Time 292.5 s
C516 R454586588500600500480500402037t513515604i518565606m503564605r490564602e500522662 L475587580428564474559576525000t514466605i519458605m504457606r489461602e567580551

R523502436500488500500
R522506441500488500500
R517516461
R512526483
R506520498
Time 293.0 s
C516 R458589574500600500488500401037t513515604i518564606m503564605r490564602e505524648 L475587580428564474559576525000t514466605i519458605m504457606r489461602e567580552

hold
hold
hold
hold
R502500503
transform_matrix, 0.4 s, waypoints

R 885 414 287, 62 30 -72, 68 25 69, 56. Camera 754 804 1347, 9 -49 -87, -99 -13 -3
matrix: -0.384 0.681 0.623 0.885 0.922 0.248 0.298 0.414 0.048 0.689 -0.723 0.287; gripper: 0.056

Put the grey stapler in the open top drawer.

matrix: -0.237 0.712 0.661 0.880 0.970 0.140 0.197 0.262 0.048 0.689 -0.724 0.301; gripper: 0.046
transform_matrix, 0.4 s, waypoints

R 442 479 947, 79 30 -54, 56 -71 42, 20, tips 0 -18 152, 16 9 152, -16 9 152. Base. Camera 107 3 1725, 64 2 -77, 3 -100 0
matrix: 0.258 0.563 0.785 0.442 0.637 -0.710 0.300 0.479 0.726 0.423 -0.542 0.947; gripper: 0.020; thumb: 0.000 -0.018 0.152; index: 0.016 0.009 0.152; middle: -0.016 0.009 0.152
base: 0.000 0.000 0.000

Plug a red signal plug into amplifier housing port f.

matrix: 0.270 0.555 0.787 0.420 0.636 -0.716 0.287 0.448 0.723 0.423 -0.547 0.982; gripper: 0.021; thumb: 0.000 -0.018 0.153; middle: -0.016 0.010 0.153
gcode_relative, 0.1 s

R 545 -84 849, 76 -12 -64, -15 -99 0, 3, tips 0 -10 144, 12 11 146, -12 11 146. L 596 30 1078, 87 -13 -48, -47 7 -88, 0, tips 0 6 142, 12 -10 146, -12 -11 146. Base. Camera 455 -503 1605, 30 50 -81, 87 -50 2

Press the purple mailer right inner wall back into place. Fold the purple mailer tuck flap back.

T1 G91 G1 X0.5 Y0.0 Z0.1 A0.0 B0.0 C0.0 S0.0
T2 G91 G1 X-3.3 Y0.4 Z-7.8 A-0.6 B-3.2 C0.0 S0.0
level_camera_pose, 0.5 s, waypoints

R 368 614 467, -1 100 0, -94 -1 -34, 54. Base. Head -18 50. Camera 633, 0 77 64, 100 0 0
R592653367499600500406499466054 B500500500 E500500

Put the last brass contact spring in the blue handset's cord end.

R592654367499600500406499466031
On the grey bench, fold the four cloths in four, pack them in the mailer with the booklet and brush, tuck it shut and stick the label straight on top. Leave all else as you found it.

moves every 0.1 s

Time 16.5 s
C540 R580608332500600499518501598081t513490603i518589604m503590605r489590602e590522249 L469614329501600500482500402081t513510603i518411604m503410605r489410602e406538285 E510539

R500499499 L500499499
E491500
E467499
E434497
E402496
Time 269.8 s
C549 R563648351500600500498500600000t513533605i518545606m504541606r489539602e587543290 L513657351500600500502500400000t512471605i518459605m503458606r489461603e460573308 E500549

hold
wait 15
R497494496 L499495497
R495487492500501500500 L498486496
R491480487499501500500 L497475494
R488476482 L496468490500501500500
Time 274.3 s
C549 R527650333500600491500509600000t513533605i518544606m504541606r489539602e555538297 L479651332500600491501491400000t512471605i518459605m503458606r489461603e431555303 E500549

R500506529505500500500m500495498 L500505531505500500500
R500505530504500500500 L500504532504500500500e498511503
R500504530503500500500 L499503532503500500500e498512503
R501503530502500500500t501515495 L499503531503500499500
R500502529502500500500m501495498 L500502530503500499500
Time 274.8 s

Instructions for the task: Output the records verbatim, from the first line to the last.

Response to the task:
Time 292.5 s
C516 R454586588500600500480500402037t513515604i518565606m503564605r490564602e500522662 L475587580428564474559576525000t514466605i519458605m504457606r489461602e567580551

R523502436500488500500
R522506441500488500500
R517516461
R512526483
R506520498
Time 293.0 s
C516 R458589574500600500488500401037t513515604i518564606m503564605r490564602e505524648 L475587580428564474559576525000t514466605i519458605m504457606r489461602e567580552

hold
hold
hold
hold
R502500503
transform_matrix, 0.4 s, waypoints

R 885 414 287, 62 30 -72, 68 25 69, 56. Camera 754 804 1347, 9 -49 -87, -99 -13 -3
matrix: -0.384 0.681 0.623 0.885 0.922 0.248 0.298 0.414 0.048 0.689 -0.723 0.287; gripper: 0.056

Put the grey stapler in the open top drawer.

matrix: -0.237 0.712 0.661 0.880 0.970 0.140 0.197 0.262 0.048 0.689 -0.724 0.301; gripper: 0.046
transform_matrix, 0.4 s, waypoints

R 442 479 947, 79 30 -54, 56 -71 42, 20, tips 0 -18 152, 16 9 152, -16 9 152. Base. Camera 107 3 1725, 64 2 -77, 3 -100 0
matrix: 0.258 0.563 0.785 0.442 0.637 -0.710 0.300 0.479 0.726 0.423 -0.542 0.947; gripper: 0.020; thumb: 0.000 -0.018 0.152; index: 0.016 0.009 0.152; middle: -0.016 0.009 0.152
base: 0.000 0.000 0.000

Plug a red signal plug into amplifier housing port f.

matrix: 0.270 0.555 0.787 0.420 0.636 -0.716 0.287 0.448 0.723 0.423 -0.547 0.982; gripper: 0.021; thumb: 0.000 -0.018 0.153; middle: -0.016 0.010 0.153
gcode_relative, 0.1 s

R 545 -84 849, 76 -12 -64, -15 -99 0, 3, tips 0 -10 144, 12 11 146, -12 11 146. L 596 30 1078, 87 -13 -48, -47 7 -88, 0, tips 0 6 142, 12 -10 146, -12 -11 146. Base. Camera 455 -503 1605, 30 50 -81, 87 -50 2

Press the purple mailer right inner wall back into place. Fold the purple mailer tuck flap back.

T1 G91 G1 X0.5 Y0.0 Z0.1 A0.0 B0.0 C0.0 S0.0
T2 G91 G1 X-3.3 Y0.4 Z-7.8 A-0.6 B-3.2 C0.0 S0.0
level_camera_pose, 0.5 s, waypoints

R 368 614 467, -1 100 0, -94 -1 -34, 54. Base. Head -18 50. Camera 633, 0 77 64, 100 0 0
R592653367499600500406499466054 B500500500 E500500

Put the last brass contact spring in the blue handset's cord end.

R592654367499600500406499466031
On the grey bench, fold the four cloths in four, pack them in the mailer with the booklet and brush, tuck it shut and stick the label straight on top. Leave all else as you found it.

moves every 0.1 s

Time 16.5 s
C540 R580608332500600499518501598081t513490603i518589604m503590605r489590602e590522249 L469614329501600500482500402081t513510603i518411604m503410605r489410602e406538285 E510539

R500499499 L500499499
E491500
E467499
E434497
E402496
Time 269.8 s
C549 R563648351500600500498500600000t513533605i518545606m504541606r489539602e587543290 L513657351500600500502500400000t512471605i518459605m503458606r489461603e460573308 E500549

hold
wait 15
R497494496 L499495497
R495487492500501500500 L498486496
R491480487499501500500 L497475494
R488476482 L496468490500501500500
Time 274.3 s
C549 R527650333500600491500509600000t513533605i518544606m504541606r489539602e555538297 L479651332500600491501491400000t512471605i518459605m503458606r489461603e431555303 E500549

R500506529505500500500m500495498 L500505531505500500500
R500505530504500500500 L500504532504500500500e498511503
R500504530503500500500 L499503532503500500500e498512503
R501503530502500500500t501515495 L499503531503500499500
R500502529502500500500m501495498 L500502530503500499500
Time 274.8 s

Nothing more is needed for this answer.